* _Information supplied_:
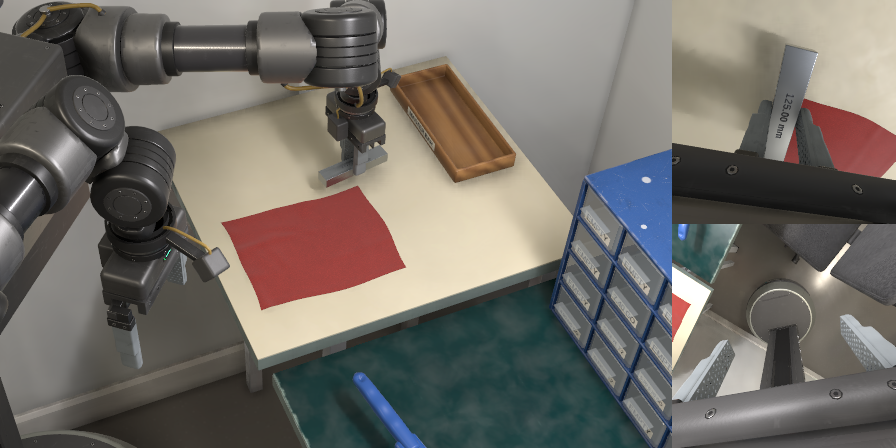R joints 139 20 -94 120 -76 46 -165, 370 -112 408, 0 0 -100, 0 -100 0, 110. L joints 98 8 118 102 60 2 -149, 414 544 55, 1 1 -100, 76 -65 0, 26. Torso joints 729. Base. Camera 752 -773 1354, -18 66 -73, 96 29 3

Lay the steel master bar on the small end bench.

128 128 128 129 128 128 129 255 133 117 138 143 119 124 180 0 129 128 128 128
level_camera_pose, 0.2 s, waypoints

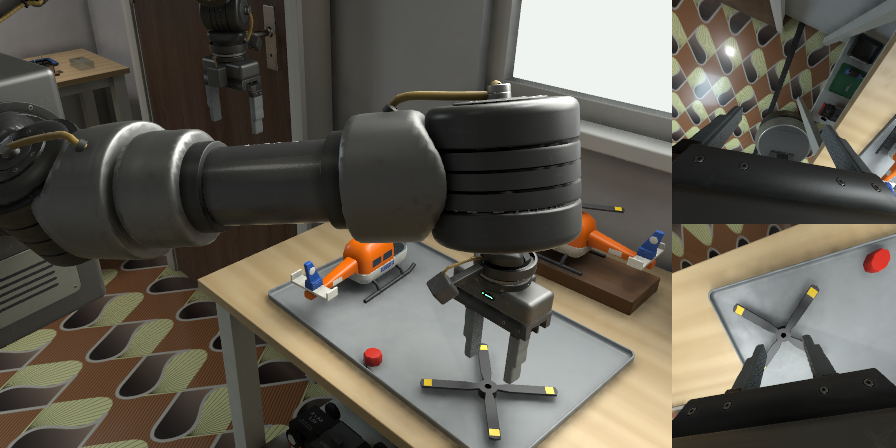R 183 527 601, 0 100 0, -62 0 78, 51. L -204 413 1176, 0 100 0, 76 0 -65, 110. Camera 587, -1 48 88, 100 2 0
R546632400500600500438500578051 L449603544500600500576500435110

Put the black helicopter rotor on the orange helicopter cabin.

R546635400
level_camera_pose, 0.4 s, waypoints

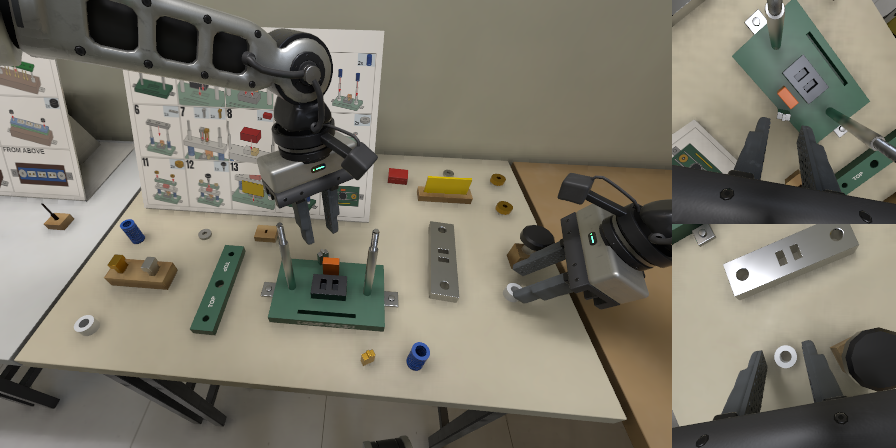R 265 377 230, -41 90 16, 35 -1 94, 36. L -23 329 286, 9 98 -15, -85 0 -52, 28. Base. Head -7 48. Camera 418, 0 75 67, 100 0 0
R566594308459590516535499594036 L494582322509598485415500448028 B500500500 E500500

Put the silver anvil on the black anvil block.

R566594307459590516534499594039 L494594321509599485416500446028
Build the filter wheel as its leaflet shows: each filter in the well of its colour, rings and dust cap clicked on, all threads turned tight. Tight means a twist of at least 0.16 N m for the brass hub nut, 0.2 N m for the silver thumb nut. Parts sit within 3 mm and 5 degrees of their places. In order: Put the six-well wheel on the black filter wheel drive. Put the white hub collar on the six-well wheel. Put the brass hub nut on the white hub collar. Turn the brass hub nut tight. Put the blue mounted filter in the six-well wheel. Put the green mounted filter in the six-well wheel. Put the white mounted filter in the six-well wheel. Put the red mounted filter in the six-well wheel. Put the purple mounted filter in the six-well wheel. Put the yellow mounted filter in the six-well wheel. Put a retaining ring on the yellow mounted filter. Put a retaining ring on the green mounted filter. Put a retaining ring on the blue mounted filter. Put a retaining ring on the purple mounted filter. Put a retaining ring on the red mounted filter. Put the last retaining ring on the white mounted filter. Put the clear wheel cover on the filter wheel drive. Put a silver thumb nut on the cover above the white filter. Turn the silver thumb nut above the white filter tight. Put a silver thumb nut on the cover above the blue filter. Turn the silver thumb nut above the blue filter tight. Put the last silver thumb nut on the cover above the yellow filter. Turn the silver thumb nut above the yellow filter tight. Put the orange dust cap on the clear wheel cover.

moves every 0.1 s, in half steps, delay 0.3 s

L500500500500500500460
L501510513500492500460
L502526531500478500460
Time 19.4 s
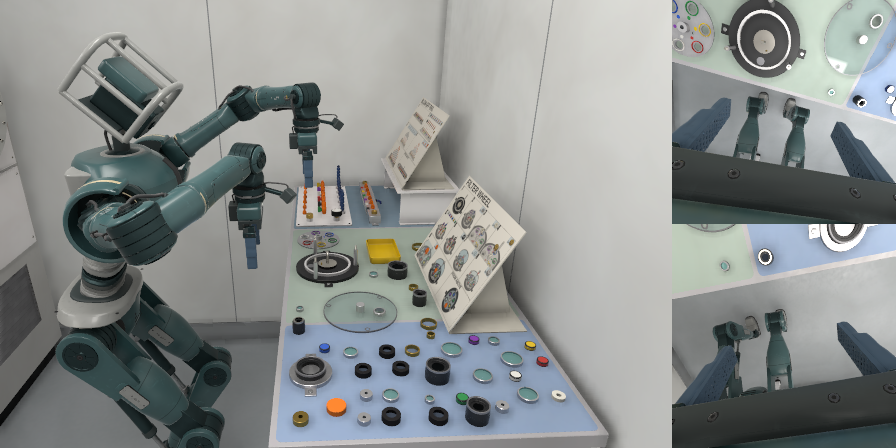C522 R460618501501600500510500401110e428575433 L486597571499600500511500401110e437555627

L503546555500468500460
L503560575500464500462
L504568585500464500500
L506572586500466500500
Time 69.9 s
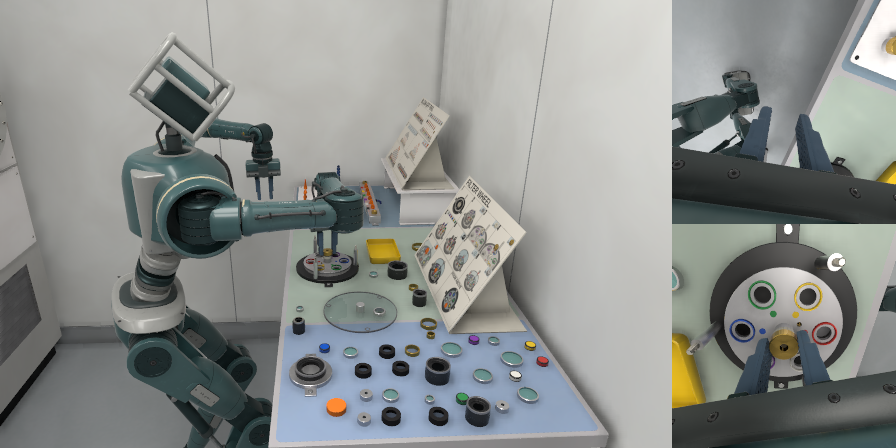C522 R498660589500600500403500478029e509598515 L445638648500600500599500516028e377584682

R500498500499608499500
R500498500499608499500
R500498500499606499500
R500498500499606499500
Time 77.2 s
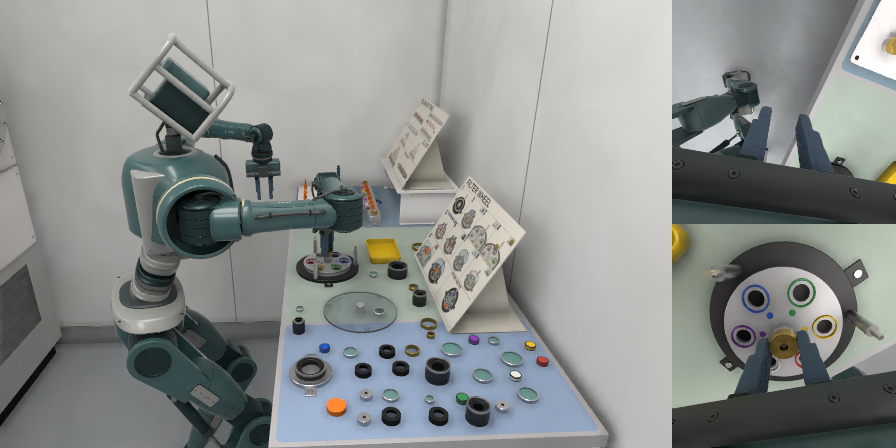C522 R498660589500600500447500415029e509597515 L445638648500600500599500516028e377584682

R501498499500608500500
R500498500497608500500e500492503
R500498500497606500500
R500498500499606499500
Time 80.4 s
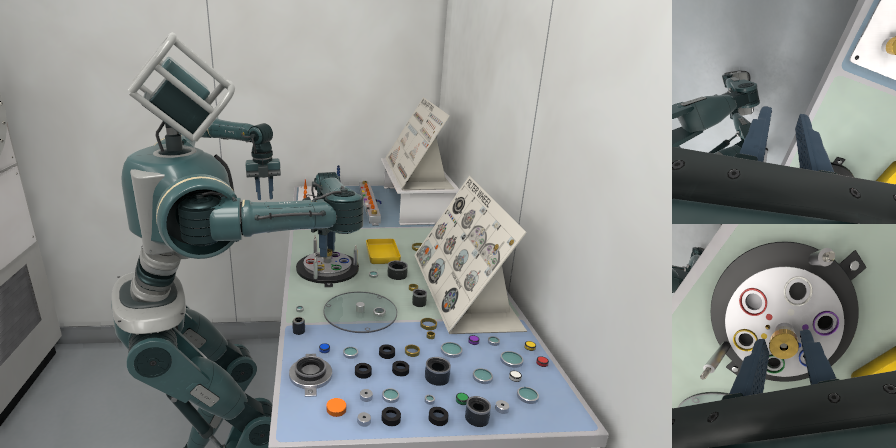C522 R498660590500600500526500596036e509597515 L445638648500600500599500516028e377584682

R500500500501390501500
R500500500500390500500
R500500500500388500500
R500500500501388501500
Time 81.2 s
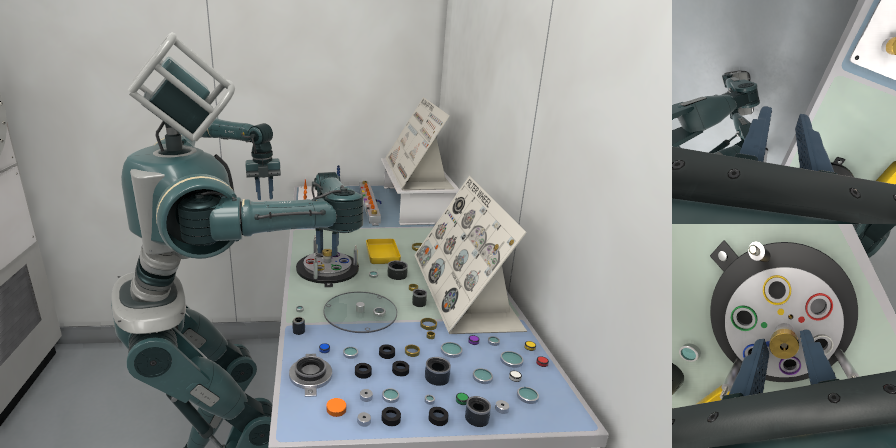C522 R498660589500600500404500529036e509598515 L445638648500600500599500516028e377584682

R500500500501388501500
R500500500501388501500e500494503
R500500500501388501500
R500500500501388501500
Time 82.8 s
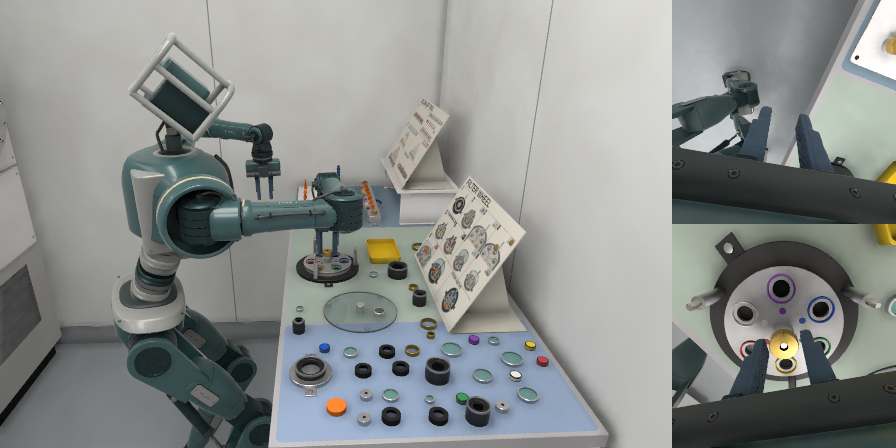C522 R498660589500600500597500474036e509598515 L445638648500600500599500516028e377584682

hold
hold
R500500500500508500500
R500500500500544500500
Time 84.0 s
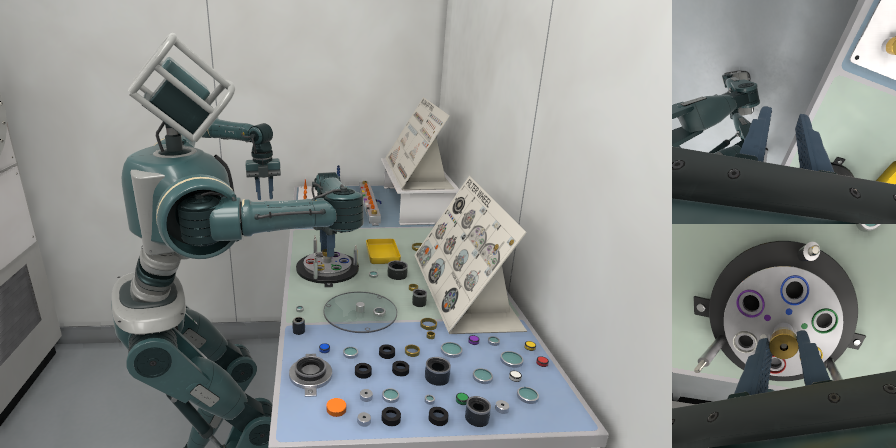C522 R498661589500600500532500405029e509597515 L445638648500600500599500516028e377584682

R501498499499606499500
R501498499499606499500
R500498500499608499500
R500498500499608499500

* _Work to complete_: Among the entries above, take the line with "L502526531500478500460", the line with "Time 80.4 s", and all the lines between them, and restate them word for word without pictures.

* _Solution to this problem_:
L502526531500478500460
Time 19.4 s
C522 R460618501501600500510500401110e428575433 L486597571499600500511500401110e437555627

L503546555500468500460
L503560575500464500462
L504568585500464500500
L506572586500466500500
Time 69.9 s
C522 R498660589500600500403500478029e509598515 L445638648500600500599500516028e377584682

R500498500499608499500
R500498500499608499500
R500498500499606499500
R500498500499606499500
Time 77.2 s
C522 R498660589500600500447500415029e509597515 L445638648500600500599500516028e377584682

R501498499500608500500
R500498500497608500500e500492503
R500498500497606500500
R500498500499606499500
Time 80.4 s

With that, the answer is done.